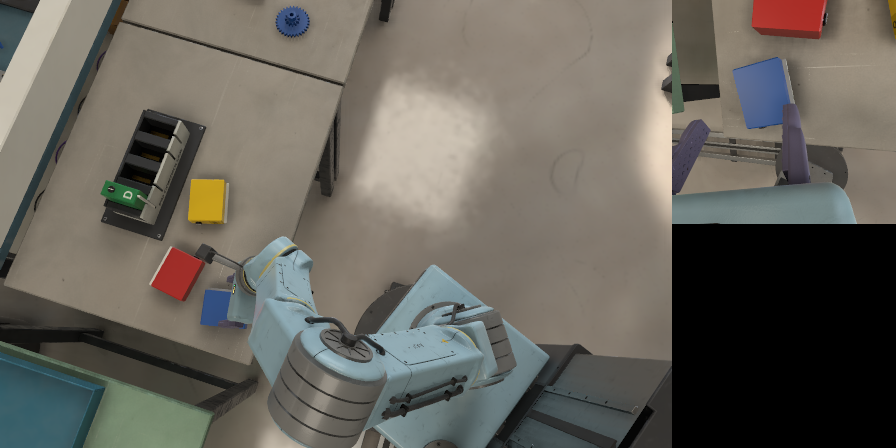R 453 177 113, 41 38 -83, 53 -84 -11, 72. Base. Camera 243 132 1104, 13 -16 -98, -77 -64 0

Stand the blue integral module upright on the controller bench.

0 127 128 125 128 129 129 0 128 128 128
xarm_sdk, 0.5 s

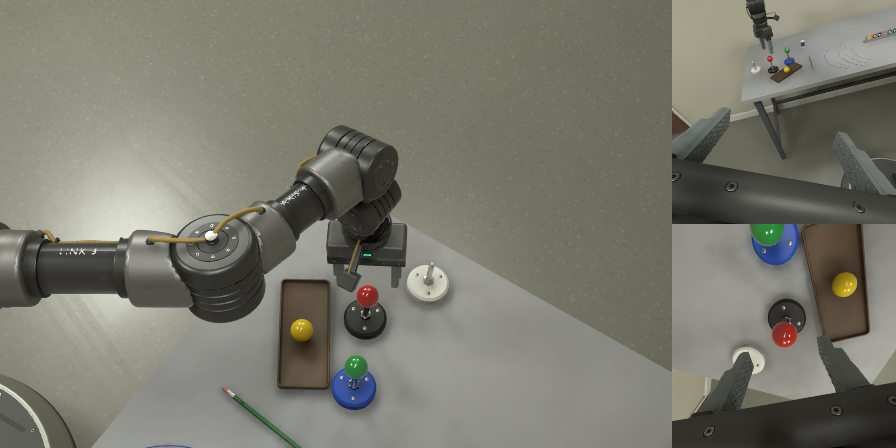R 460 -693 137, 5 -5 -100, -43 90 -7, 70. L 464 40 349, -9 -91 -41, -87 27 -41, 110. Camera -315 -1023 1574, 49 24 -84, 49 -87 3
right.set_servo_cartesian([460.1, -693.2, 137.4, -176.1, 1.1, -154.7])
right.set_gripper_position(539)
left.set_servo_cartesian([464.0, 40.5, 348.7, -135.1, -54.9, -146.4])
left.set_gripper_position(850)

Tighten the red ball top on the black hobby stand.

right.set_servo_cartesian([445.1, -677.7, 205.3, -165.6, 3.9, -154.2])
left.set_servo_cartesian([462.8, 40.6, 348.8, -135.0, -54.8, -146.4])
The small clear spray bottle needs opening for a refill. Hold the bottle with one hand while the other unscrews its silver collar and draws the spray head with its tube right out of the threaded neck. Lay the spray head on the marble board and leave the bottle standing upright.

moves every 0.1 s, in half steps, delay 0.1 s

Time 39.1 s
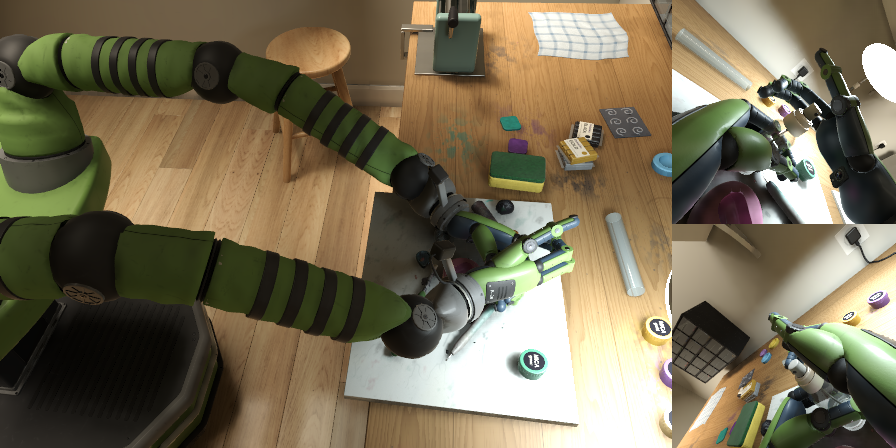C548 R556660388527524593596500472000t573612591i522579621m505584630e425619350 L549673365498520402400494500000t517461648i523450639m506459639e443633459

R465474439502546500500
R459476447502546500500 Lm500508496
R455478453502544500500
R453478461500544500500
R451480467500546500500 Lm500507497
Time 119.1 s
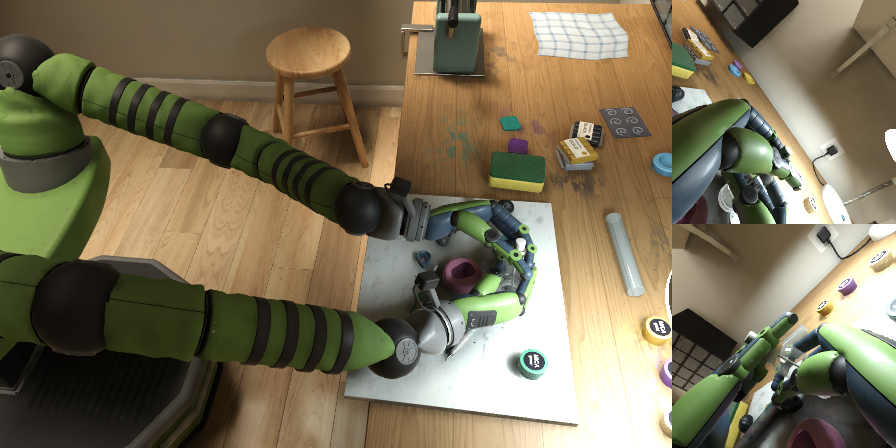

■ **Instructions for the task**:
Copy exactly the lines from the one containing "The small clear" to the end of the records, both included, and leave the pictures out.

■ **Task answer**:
The small clear spray bottle needs opening for a refill. Hold the bottle with one hand while the other unscrews its silver collar and draws the spray head with its tube right out of the threaded neck. Lay the spray head on the marble board and leave the bottle standing upright.

moves every 0.1 s, in half steps, delay 0.1 s

Time 39.1 s
C548 R556660388527524593596500472000t573612591i522579621m505584630e425619350 L549673365498520402400494500000t517461648i523450639m506459639e443633459

R465474439502546500500
R459476447502546500500 Lm500508496
R455478453502544500500
R453478461500544500500
R451480467500546500500 Lm500507497
Time 119.1 s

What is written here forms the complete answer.